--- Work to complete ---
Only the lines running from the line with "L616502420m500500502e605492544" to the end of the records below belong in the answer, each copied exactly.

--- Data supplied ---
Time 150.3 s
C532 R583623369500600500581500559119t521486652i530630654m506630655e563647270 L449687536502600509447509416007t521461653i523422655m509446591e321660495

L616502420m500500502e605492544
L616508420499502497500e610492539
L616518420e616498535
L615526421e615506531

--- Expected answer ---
L616502420m500500502e605492544
L616508420499502497500e610492539
L616518420e616498535
L615526421e615506531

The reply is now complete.